Dari grafik boxplot dan density pada sebaran broadband_rev didapati bahwa tidak terdapat perbedaan yang signifikan antara churn dengan tidak. Artinya variabel broadband_rev tidak berpengaruh untuk membedakan nasabah yang akan churn dengan tidak.

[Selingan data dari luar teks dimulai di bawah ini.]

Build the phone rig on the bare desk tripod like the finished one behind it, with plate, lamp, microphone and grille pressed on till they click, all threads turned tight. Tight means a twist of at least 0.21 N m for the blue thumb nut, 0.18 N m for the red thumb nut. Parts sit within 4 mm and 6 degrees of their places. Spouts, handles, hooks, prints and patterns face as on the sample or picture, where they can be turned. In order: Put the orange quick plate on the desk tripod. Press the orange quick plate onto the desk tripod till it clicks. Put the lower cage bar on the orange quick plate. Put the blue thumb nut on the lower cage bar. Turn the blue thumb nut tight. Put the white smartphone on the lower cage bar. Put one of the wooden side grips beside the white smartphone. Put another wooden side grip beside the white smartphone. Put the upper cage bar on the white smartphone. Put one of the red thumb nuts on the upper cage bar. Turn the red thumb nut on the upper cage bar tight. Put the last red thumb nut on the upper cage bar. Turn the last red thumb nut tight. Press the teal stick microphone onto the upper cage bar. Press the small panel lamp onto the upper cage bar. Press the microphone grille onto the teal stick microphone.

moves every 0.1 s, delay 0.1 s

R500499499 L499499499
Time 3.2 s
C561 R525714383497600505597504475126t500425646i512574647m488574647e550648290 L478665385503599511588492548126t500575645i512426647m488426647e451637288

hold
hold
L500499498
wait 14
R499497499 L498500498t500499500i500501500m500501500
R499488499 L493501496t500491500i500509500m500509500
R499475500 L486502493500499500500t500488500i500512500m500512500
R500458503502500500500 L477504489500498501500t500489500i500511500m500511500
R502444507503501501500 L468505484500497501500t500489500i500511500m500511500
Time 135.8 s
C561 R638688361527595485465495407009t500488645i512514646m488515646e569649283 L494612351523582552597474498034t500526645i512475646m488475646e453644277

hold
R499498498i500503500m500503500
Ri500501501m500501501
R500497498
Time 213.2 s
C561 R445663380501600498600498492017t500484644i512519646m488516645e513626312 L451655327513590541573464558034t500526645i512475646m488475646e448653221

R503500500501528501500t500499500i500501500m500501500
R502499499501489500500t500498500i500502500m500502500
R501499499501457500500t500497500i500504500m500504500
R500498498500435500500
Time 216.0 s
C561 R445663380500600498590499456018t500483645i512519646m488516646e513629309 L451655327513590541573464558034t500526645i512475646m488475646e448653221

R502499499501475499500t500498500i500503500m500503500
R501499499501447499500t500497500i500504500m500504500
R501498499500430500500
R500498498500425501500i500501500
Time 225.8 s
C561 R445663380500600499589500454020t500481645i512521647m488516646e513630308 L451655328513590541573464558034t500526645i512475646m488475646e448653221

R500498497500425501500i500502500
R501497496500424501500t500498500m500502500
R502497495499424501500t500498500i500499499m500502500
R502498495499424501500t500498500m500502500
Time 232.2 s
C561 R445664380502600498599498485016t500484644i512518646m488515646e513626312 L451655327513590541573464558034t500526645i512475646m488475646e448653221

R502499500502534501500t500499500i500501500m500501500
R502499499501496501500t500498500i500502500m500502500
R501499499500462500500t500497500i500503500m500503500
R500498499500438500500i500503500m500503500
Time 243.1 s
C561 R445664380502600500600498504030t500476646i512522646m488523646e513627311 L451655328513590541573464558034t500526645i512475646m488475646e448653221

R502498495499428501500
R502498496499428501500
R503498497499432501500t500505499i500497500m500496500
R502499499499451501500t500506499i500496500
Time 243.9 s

1.10 Variabel broadband_usg

library(ggplot2)
telco %>%
  ggplot(aes(x = broadband_usg), y = ..count..) + 
  geom_histogram(
    binwidth = 200,
    fill = 'skyblue',
    color = "white",
    alpha = 0.7) +
  labs(title = "Histogram of broadband_usg",
       x = "broadband_usg",
       y = "frequency") +
  theme_bw()

library(ggplot2)

# Your ggplot code here
ggplot(telco, aes(x = broadband_usg, y = factor(churn), fill = factor(churn))) +
  geom_boxplot() +
  labs(title = "Boxplot of broadband_usg by Churn",
       y = "Churn",
       x = "broadband_usg") +
  scale_fill_manual(values = c("skyblue", "pink")) +
  scale_y_discrete(labels = c("0" = "No", "1" = "Yes")) +
  guides(fill = FALSE) + 
  theme_bw()

library(ggplot2)

# Your ggplot code here
ggplot(telco, aes(x = broadband_usg, fill = factor(churn))) +
  geom_density(alpha = 0.8) +
  labs(title = "Density Plot of broadband_usg by Churn",
       x = "broadband_usg",
       y = "Density") +
  scale_fill_manual(values = c("skyblue", "pink"), 
                    name = "Churn",
                    labels = c("1" = "Yes", "0" = "No")) +
  theme_minimal()

Dari grafik boxplot dan density pada sebaran broadband_usg didapati bahwa tidak terdapat perbedaan yang signifikan antara churn dengan tidak. Artinya variabel broadband_usg cenderung tidak berpengaruh untuk membedakan nasabah yang akan churn dengan tidak.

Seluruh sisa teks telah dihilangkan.